We hold that the language in Art. 19, § 13 is mandatory, and further remand with directions to award Mr. McElroy twice the amount of the interest to be calculated in accordance with our previous instructions.V. ATTORNEY'S FEES
Mr. McElroy next argues that he should have been awarded attorney's fees under Ark.Code Ann. § 16-22-308 (Supp. 1989). This statute allows a prevailing party in a civil action to recover reasonable attorney's fees for various causes of action, including breach of contract. Mr. McElroy claims that a usurious transaction falls within this category.
We do not address this argument, however, since the trial court did not rule on the issue. Although Mr. McElroy asked for attorney's fees in his complaint, and in a letter to the trial court following its first opinion letter, the trial court did not rule upon the request, either in its second letter of opinion or in its final order.
The burden of obtaining a ruling is on the movant; objections and matters left unresolved are waived and may not be relied upon on appeal. Carpetland of N. W. Ark., Inc. v. Howard, 304 Ark. 420, 803 S.W.2d 512 (1991).VI. POST JUDGMENT INTEREST
Finally, Mr. McElroy contends that if this court decides not to adjust the interest calculation or penalty assessed so as to award a net judgment in his favor, the trial court's decision should be modified to eliminate the requirement that he pay postjudgment interest.
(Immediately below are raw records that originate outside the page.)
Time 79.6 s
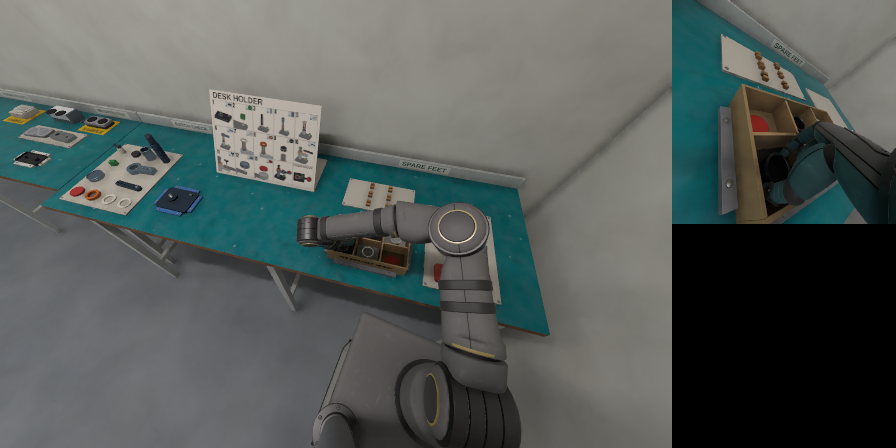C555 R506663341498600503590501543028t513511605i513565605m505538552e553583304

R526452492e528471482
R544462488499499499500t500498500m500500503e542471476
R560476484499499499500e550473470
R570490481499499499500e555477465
Whether or not post judgment is awarded in Mr. McElroy's favor, will depend on the trial court's decision on remand. However, we do not agree with Mr. McElroy's argument that Art. 19, § 13 bars post judgment interest. Art. 19 voids only the payment of interest under the usurious contract and has nothing to do with the interest due on the judgment amount. Should the trial court award net judgment again in favor of the appellees, it may also again award postjudgment interest on that amount.
The decision of the trial court is affirmed in part and reversed and remanded in part, with instructions not inconsistent with this opinion.